Here’s an update on my situation (for those interested):
1. I am now in the CARE plan with Amex paying $180.00 per month for 12 months (6 months with 0% interest, 6 months with 9.99% interest; account cancelled). I upped it to $200 recently (the most I can afford) to at least get the most out of the 0% interest months. I’m going to see what I can do to make that a much more significant number in the next few months
2. I never defaulted on Citi or BofA. I was actually able to negotiate a much lower interest rate on Citi (and they seemed surprised that it was that high to begin with). And BofA is at a fair interest rate at this time. Both accounts are in good standing and I have been making above minimum payments consistently
I went through and read everybody’s comments. Thanks for the support and thanks even to people who think I’m a wacko clotheshorse who’s been living off the Bank of Dad in an alternate reality from the rest of humankind only to be awakened (rudely!) by the melodic voice of an Amex CSR. I could not even begin to explain what motivates Amex to give a 23 year old close to a 15K credit limit at roughly 18%….(seriously, although to be fair this was back in 2007, but still I was 23…with a job at a non-profit…in Harlem!).
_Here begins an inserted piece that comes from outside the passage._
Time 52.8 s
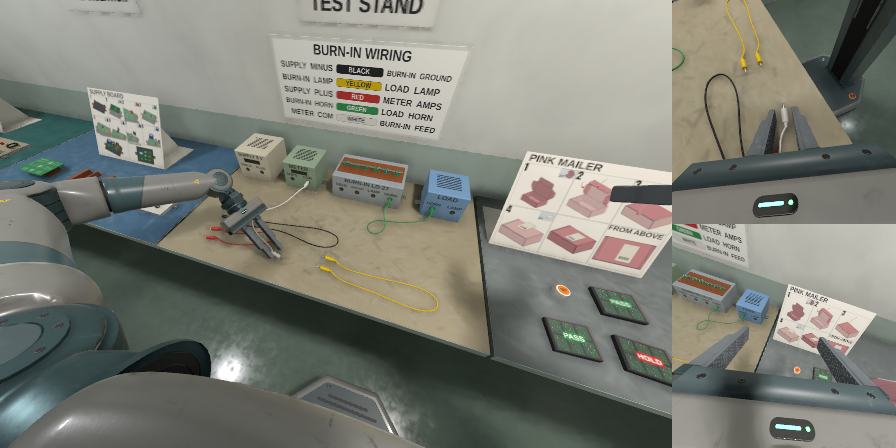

In even more awesome news, I’ve been able to put my student loans into forbearance (a PhD = just about the most useless thing money can buy, esp. if it’s not in business/science/et al.) so I’m using the (little) excess to help pay down all my CCs (which have substantially higher interest rates compared with the student loans). I share a 1 bedroom apartment, I drive a used car I bought from a rental car place (for under 10K financed), I switched to a cheaper car insurance provider, I walk every weekend, eat at home as often as possible, cancelled cable, and bought a book on how to make a perfect Old Fashioned at home!
Listen, I’m not perfect (as if that needed clarifying), I’m doing the best I can for the moment and I am working towards being even better.
Yeah, I don’t disagree that credit card companies need a Fight Club-esque wake-up call (everyone back to zero)
But this is exactly why at 23 Renting an apartment leasing a new car and having a nice cell-phone and my own insurance, I still don’t have an open credit card. I have them, but I don’t use them. There’s a reason for that. There’s also a reason when the credit card company said “you have such good credit and make so much a year we can offer you a spending limit of 50,000″ I said “what’s the lowest amount, whatever that is that’s what I want”. Because the lowest amount on my Platinum Awesome Rewards card or whatever it is, is 5k.
Who needs that much money at a time? Emergencies only. If you don’t have the money NOW you won’t have it when you need it. Credit is a necessary evil, but unfortunately should only be used to further your good credit, not to spend when you have nothing to back it up.
Not trying to slap you in the face, that sucks that so many people get sucked in to them. Good luck to you!
Boo hoo. Maybe this’ll learn you to live WITHIN your means from now on.
I have two AmEx cards, one is the AmEx Gold and the other issued by Costco. For the past 2 months, I’ve made a payment for the Costco AmEx. However, on the same day my AmEx Gold shows a payment for the minimum amount which I didn’t make. One data point isn’t a trend but two consectuvie months with the same things happening?!?!
In their outsourced call center, the representative pleads ignorance and transfers me to another location. The representative in AmEx Customer Service in Plantation, FL, listened patiently when I explained the issue again but said that AmEx still needs 3 business days to check out the ‘problem’. Let’s see, I call on a Saturday, the day after I authoized only 1 payment, but the’re no one available to ‘check out’ the problem. Guess those individuals who ‘check out’ the problem have different business days when it comes to this global company managing my money. Oh, I’ve already disputed the AmEx Gold payment with my bank. Anyone else had this happen?